A similar algorithm is written using capacitive elements and the union of the two results is used for partitioning. A disadvantage of this algorithm is that it may produce some very large sub-circuits. An additional partitioning pass is usually necessary to break large circuits and combine small circuits. It is also important to note that the partitioning criterion is very local.

# 2.6 Summary

This chapter has described the basic techniques for formulation of the circuit equations based on Kirchoff's laws. Direct and iterative techniques for solution of these equations have been described. Selection of an appropriate simulation time step is essential for reducing the simulation time while maintaining accuracy. Various techniques for selecting time steps have been described. Three iterative techniques namely: linear relaxation, non-linear

relaxation and waveform relaxation have been discussed. Speed-up techniques used in conjunction with the WR techniques were also outlined. The relaxation based techniques are ideally suited for implementation on parallel processors. The following chapter describes parallel relaxation methods.

## 3. PARALLEL RELAXATION METHODS

Relaxation techniques partition a circuit into a number of sub-circuits. Each sub-circuit is simulated independently using either a direct or an iterative technique, and an iterative technique is applied across sub-circuits. This makes relaxation techniques suitable for parallel implementation. Parallel relaxation methods are designed to exploit coarse grain parallelism across sub-circuits and fine grain parallelism in a single iteration of a sub-circuit. Appropriate selection of a parallel relaxation method depends on the nature of the circuit and the characteristics of the parallel architecture. This chapter describes parallel architectures and issues involved in implementing parallel applications. Parallel forms of waveform relaxation and iterated timing analysis are described. Partitioning and placement techniques used for implementing applications on distributed memory machines are also discussed.

# 3.1 Parallel Processing Techniques

The basic principle of any parallel processing system is to partition a given problem into a number of sub-problems and solve the sub-problems concurrently. As computing device characteristics approach their physical limits, it will become increasingly expensive to implement high performance uniprocessor systems. Therefore parallel processing techniques are increasingly used for the solution of CPU intensive problems such as image processing, three-dimensional fluid modeling and finite element analysis. More recently, due to commercial availability of multiprocessor systems, parallel processing systems have become attractive for the analysis and design of VLSI circuits. Important advantages of parallel processing systems include their low cost to throughput ratio and scalability. This section describes the issues involved in the design and application of MIMD computers. Shared memory and distributed memory architectures are

discussed [16][18]. The Kendell Square Research KSR-1 [39, 40, 41] is an example of a novel shared-memory multiprocessor. Important features of KSR-1 are described.

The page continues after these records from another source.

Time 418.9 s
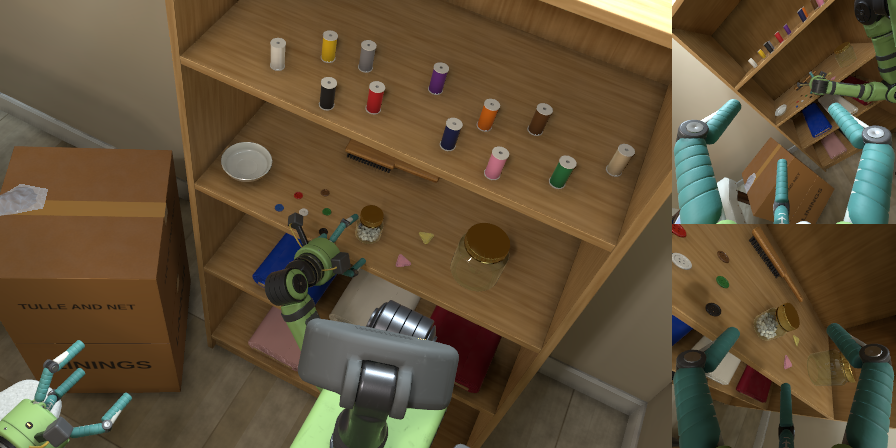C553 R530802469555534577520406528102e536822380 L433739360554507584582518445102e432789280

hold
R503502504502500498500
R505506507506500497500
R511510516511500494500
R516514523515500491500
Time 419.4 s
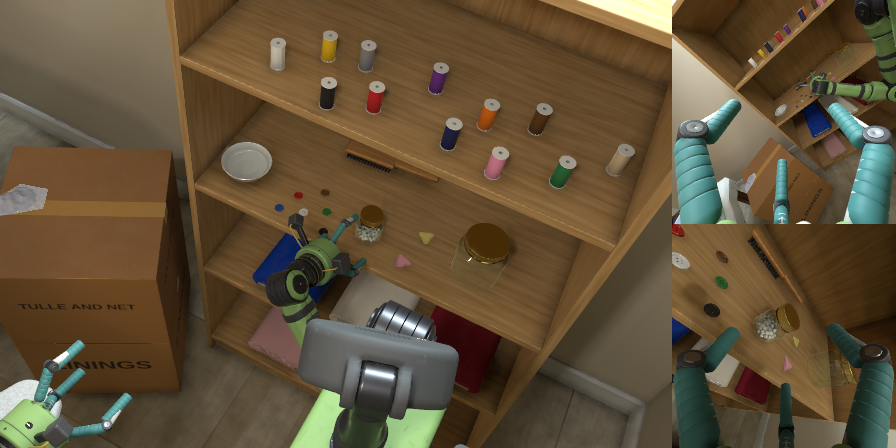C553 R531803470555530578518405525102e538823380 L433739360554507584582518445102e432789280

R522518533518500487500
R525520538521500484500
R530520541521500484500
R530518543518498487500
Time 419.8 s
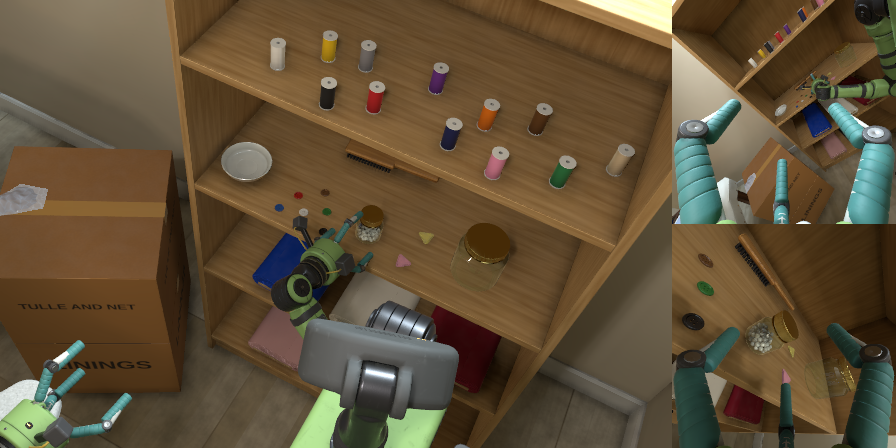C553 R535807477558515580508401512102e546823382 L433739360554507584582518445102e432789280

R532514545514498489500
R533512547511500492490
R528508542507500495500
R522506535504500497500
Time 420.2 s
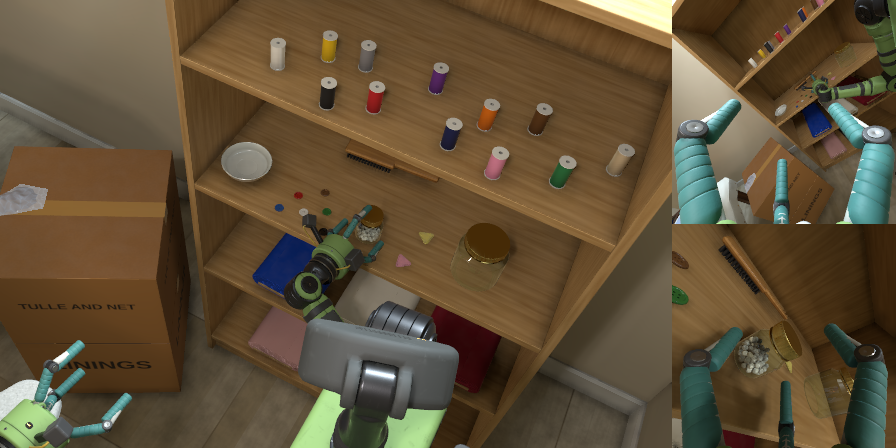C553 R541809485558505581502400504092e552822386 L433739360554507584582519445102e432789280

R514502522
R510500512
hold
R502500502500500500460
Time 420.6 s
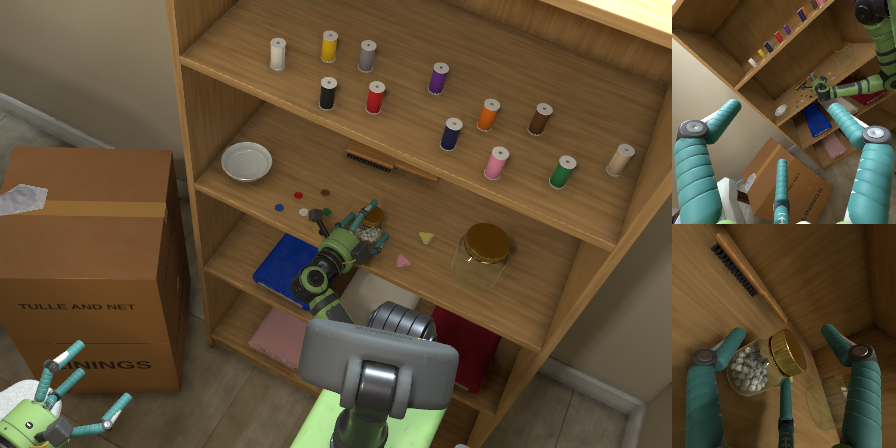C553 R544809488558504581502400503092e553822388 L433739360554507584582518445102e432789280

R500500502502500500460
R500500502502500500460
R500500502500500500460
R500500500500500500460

### 3.1.1 Shared-memory Systems

Shared memory architectures use a global, shared memory for inter-processor communication and coordination. The mechanism used for interconnecting processors and memory modules is an important architectural characteristic of shared-memory computers. Commonly used interconnection mechanisms are shared bus, crossbar switch and multi-stage inter-connection network [16].

A time-shared common bus is the simplest mechanism to interconnect processor and memory modules. It can be used for systems with moderate numbers of processors, ranging from four to 20. Since only one processor accesses the bus at any given time, the bus bandwidth usually limits performance of the system.

The crossbar interconnection technology uses a crossbar switch of  $n^2$  cross points to connect n processors with n memories (see Figure 3.1). The crossbar switch is a non-blocking network. It provides a dedicated path for communication between each processor-memory pair; therefore contention for communication links is avoided. Power, pinout, size and cost considerations have limited crossbar architectures to a small number of processors (from four to 16). The Alliant FX/8 is a commercial architecture that uses a crossbar scheme [16].

Multistage interconnection networks strike a compromise between price/performance alternatives offered by crossbars and buses. An  $N \times N$  MIN connects N processors to N memories using multiple stages of switches. When N is a power of 2, one alternative is to employ  $\log_2 N$  stages of N/2 switches, using  $2 \times 2$  switches. A significant feature of MINs is scalability. The BBN Butterfly multiprocessor used a MIN for connecting processors to memories. It could be configured with up to 256 processors [16].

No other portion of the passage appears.